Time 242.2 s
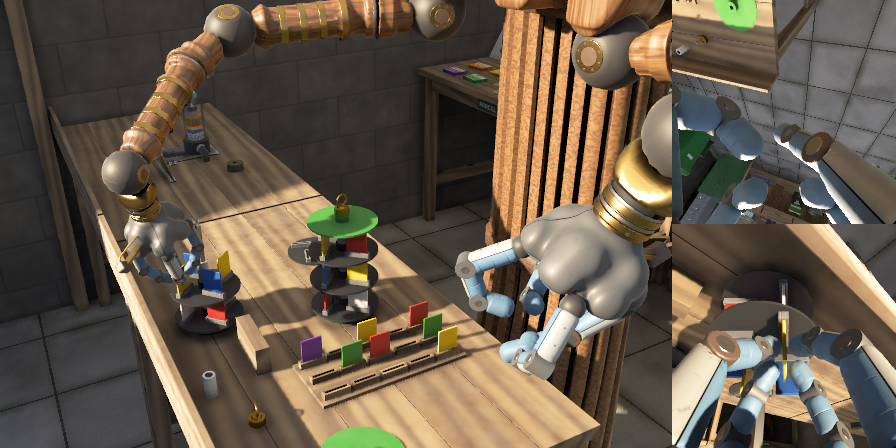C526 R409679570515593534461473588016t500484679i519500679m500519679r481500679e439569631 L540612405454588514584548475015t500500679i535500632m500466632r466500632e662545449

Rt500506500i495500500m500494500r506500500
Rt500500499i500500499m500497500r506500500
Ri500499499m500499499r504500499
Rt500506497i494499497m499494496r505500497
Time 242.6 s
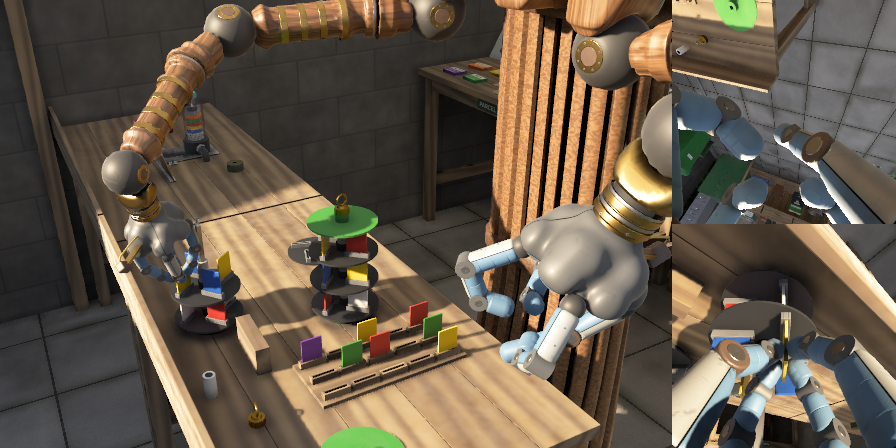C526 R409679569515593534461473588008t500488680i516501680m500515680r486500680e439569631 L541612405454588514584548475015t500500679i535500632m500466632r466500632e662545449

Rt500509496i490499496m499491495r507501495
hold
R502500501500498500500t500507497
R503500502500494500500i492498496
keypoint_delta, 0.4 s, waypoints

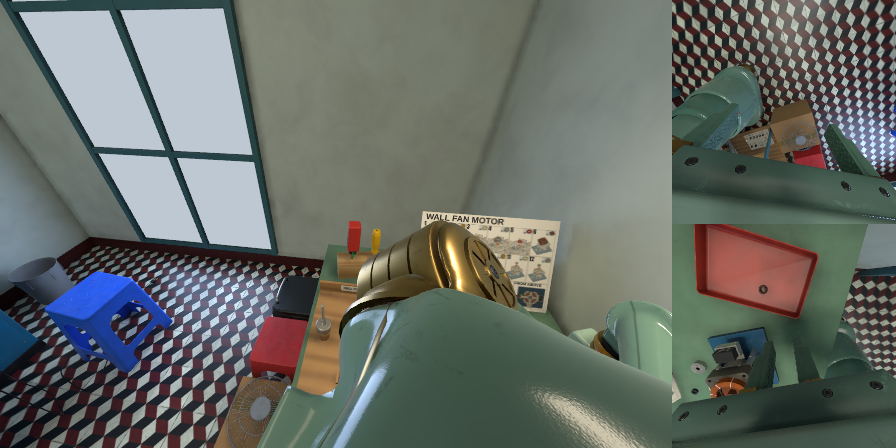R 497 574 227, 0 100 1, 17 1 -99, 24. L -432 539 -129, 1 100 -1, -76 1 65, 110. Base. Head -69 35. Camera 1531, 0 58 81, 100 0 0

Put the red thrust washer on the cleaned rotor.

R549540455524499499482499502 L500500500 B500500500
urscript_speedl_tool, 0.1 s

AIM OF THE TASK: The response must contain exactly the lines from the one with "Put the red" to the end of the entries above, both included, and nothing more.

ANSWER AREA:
Put the red thrust washer on the cleaned rotor.

R549540455524499499482499502 L500500500 B500500500
urscript_speedl_tool, 0.1 s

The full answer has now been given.